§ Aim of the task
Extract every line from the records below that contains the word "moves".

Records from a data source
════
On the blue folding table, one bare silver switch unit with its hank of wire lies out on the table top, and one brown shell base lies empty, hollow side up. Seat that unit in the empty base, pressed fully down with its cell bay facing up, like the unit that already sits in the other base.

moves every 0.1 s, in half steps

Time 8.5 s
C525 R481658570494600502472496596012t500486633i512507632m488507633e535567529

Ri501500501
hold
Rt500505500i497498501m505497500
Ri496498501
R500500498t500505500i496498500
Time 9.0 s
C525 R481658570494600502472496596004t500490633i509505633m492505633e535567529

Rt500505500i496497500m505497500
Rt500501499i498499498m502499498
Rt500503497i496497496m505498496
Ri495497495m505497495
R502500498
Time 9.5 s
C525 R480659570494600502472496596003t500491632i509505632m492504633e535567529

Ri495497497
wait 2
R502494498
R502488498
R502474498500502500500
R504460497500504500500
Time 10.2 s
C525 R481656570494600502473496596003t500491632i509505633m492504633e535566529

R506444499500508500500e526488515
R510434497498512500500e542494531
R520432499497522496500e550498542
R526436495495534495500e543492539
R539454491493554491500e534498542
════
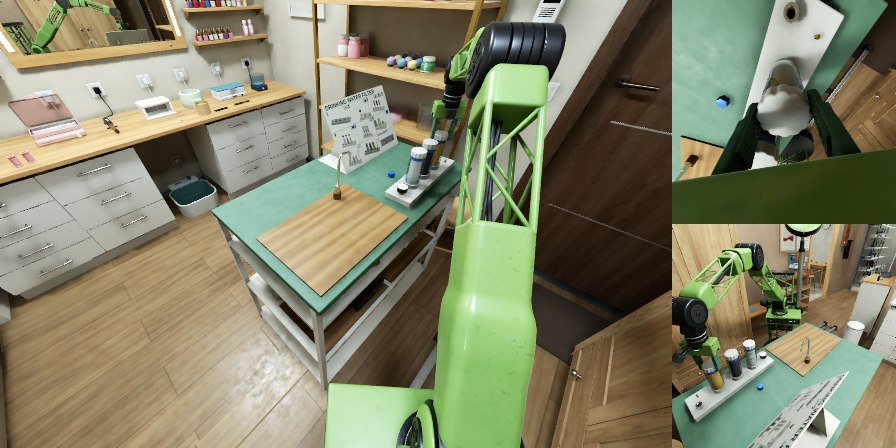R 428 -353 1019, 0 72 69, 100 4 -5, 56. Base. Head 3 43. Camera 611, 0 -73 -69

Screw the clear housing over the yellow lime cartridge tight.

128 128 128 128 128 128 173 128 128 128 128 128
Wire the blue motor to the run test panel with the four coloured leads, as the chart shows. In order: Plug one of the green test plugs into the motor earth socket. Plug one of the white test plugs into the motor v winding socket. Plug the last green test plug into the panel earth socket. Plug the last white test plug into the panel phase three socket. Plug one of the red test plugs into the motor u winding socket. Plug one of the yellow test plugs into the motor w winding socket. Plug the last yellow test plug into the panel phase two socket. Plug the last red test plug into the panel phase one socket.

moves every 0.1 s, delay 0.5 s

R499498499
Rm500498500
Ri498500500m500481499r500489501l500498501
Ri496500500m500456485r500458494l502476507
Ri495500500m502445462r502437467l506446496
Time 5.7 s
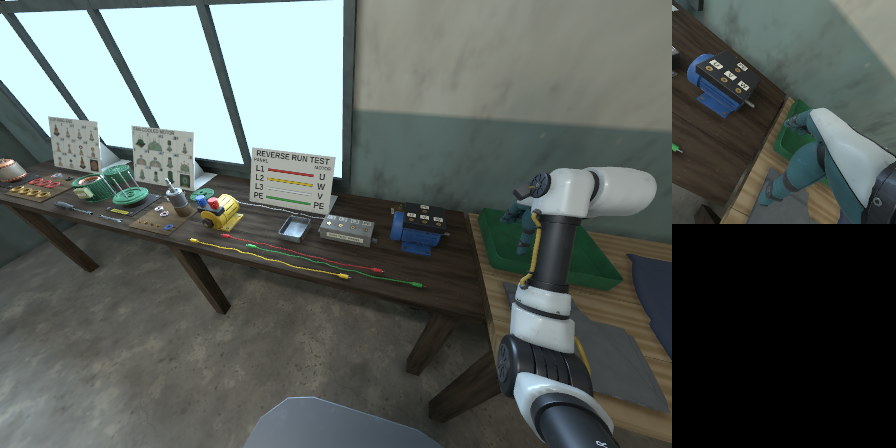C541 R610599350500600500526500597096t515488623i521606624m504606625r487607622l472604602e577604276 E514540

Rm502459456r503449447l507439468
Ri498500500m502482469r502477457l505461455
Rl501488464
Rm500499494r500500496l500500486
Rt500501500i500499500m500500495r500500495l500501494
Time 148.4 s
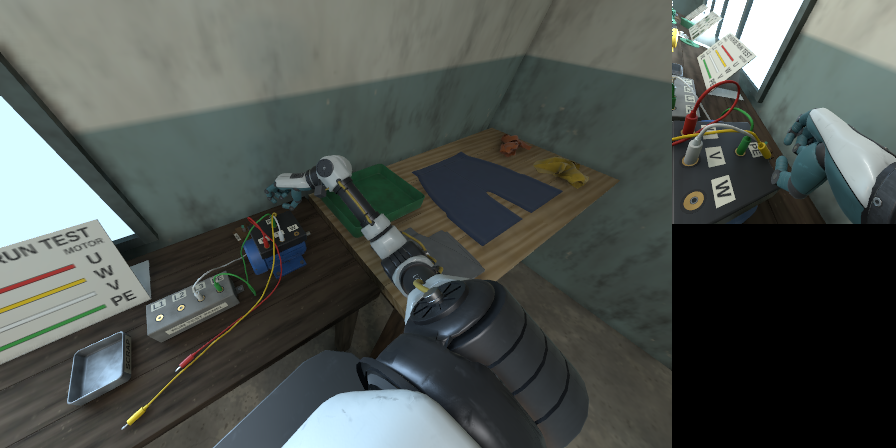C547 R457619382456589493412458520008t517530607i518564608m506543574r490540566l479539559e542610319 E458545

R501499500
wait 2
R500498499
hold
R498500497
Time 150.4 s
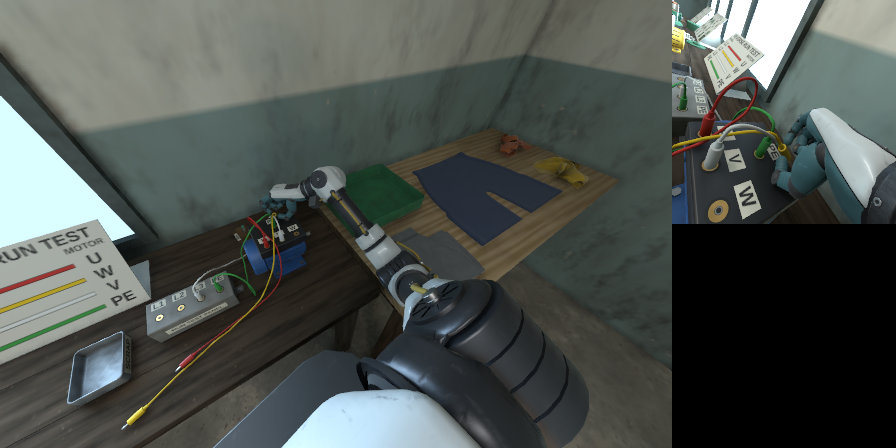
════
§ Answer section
moves every 0.1 s, in half steps
moves every 0.1 s, delay 0.5 s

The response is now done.